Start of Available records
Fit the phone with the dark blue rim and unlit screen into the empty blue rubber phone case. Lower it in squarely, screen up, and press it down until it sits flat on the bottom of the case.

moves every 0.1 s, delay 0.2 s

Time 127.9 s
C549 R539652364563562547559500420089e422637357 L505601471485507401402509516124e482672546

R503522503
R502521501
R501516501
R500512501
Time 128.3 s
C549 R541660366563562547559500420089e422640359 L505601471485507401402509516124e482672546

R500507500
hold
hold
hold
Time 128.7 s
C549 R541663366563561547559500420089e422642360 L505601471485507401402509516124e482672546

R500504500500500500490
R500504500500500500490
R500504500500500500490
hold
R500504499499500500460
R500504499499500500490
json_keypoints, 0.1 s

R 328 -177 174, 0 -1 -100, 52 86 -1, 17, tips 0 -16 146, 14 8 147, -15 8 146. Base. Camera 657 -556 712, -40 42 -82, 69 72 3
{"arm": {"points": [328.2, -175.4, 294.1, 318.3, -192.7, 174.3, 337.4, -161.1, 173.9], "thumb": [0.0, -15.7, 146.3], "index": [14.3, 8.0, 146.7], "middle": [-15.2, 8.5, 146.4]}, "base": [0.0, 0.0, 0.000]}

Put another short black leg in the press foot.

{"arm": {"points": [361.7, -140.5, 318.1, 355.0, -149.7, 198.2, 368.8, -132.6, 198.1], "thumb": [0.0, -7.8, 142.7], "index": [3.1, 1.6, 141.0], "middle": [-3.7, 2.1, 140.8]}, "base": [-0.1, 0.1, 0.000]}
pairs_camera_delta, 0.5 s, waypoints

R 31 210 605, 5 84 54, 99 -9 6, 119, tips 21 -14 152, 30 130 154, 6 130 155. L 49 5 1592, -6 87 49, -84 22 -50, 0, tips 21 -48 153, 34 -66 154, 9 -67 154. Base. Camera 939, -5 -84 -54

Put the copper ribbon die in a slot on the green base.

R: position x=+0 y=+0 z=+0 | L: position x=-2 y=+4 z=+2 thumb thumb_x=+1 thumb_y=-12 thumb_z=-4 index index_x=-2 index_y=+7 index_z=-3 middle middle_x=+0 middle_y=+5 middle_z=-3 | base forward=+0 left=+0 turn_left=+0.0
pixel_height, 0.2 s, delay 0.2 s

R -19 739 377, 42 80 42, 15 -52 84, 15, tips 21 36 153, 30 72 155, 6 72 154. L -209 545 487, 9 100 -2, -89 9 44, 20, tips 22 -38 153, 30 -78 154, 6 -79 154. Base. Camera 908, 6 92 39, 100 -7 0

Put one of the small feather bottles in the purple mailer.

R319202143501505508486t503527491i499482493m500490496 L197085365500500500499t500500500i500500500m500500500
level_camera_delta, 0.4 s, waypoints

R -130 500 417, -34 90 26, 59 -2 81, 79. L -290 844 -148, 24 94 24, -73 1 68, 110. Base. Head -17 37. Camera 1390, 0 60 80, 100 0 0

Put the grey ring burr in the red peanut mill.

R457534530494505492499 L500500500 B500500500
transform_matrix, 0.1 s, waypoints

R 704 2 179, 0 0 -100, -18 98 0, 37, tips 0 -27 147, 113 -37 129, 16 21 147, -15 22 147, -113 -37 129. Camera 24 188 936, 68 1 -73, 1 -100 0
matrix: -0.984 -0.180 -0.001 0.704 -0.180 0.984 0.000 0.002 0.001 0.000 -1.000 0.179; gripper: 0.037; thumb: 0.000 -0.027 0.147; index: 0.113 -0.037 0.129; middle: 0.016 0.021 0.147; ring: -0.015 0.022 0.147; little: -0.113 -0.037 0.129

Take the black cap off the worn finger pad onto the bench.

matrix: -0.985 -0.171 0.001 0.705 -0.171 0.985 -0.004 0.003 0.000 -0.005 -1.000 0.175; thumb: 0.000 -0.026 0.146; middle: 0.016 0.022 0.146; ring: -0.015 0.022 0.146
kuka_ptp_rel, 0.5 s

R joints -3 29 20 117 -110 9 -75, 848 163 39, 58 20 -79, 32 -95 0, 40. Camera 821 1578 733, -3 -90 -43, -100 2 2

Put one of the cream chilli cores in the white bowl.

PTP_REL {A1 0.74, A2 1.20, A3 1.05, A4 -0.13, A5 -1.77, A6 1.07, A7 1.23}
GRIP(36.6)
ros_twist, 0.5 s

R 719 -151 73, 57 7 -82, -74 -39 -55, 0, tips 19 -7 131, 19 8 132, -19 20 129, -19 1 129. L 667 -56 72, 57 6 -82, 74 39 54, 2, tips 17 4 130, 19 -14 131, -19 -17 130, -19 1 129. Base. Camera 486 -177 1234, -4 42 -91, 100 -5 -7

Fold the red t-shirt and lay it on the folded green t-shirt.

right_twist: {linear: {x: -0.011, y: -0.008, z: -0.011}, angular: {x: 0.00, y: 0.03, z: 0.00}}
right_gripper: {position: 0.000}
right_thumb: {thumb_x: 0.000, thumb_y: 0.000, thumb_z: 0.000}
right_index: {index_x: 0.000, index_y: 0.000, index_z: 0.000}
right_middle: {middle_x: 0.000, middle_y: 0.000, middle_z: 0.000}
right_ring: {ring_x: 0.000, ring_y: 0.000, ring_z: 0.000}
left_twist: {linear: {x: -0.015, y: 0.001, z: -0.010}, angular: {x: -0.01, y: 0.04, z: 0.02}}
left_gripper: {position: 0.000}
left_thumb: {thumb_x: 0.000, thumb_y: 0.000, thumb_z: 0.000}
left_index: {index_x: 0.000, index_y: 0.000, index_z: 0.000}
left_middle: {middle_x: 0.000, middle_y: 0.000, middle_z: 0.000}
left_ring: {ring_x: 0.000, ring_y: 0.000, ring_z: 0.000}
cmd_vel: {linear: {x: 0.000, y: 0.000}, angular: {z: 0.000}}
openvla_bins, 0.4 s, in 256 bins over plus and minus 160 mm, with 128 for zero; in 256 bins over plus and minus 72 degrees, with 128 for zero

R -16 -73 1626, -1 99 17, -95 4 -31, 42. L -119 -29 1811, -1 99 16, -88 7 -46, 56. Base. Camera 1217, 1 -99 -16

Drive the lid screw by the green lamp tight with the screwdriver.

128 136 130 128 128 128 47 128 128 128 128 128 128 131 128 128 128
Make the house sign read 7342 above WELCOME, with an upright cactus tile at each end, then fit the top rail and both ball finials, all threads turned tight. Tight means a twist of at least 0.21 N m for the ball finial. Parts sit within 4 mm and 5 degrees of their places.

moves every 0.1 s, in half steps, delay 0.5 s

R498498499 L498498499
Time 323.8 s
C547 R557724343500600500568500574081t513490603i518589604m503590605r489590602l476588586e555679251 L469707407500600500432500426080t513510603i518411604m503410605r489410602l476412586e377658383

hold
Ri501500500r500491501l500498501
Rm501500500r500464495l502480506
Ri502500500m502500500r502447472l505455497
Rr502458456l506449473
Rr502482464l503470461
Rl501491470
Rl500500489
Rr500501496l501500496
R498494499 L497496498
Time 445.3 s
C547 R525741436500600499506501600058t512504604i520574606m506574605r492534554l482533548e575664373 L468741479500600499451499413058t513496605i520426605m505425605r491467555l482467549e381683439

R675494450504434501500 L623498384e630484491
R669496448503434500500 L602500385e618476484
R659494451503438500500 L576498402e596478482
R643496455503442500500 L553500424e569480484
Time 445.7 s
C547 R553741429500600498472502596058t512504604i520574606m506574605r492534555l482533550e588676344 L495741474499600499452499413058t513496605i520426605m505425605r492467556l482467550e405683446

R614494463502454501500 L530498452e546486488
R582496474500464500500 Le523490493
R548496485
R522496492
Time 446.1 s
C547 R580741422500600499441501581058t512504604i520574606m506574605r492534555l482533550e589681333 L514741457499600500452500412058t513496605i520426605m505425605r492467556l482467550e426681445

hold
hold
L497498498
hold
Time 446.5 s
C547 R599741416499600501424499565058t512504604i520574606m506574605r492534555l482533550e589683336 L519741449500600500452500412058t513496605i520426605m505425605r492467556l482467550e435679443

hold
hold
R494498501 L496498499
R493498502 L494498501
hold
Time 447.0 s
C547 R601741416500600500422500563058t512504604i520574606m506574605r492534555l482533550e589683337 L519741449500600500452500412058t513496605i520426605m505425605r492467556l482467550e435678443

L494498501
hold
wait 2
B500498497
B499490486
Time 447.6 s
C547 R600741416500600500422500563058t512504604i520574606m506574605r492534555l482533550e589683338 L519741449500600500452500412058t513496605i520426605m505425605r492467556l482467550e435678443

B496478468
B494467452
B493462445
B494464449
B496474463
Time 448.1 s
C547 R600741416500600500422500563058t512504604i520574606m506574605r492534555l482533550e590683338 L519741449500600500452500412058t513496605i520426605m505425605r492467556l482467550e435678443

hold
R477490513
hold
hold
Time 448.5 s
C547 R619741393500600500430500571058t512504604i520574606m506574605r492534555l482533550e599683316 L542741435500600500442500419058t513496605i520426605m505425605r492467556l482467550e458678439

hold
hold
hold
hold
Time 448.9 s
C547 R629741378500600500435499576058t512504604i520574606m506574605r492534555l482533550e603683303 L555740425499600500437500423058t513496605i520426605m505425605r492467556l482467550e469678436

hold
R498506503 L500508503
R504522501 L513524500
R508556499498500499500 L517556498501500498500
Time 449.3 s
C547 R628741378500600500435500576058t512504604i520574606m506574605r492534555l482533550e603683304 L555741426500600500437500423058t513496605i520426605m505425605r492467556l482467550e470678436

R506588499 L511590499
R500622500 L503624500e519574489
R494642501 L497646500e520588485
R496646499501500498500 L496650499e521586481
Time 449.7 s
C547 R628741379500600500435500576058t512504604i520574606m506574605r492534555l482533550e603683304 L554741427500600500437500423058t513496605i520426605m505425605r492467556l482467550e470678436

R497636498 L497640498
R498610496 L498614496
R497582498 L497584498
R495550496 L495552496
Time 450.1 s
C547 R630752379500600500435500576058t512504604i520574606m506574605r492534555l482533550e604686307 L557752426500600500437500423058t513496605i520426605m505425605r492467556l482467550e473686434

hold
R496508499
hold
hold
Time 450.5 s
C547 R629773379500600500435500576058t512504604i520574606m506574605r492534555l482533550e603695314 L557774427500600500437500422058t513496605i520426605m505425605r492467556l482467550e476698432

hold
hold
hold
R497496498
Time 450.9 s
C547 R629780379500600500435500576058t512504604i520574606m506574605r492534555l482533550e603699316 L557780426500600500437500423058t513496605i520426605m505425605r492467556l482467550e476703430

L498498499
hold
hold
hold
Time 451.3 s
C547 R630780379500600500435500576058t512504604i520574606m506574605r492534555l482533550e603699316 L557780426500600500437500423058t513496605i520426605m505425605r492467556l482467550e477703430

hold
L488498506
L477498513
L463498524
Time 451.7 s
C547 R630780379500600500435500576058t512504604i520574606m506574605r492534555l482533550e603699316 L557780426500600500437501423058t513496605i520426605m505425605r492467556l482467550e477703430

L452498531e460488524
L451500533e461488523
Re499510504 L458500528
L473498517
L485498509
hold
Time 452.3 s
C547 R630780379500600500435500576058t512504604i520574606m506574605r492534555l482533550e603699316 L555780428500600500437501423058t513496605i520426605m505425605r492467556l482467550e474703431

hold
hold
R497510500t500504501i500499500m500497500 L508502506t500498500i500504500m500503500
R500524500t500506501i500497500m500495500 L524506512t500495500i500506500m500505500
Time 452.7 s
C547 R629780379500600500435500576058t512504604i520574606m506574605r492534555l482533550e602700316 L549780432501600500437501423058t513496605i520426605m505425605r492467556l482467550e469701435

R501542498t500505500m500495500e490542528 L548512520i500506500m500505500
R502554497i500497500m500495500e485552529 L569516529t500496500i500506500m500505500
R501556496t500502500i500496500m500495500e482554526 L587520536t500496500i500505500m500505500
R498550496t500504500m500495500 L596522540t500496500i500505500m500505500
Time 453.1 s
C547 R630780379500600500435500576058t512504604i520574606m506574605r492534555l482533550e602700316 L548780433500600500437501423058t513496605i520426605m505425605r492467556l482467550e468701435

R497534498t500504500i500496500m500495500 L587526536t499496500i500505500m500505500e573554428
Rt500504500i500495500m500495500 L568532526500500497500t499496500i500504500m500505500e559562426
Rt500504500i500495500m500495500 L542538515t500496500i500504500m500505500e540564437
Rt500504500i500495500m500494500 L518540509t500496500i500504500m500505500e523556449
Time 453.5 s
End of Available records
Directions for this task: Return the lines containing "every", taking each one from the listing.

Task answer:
moves every 0.1 s, delay 0.2 s
moves every 0.1 s, in half steps, delay 0.5 s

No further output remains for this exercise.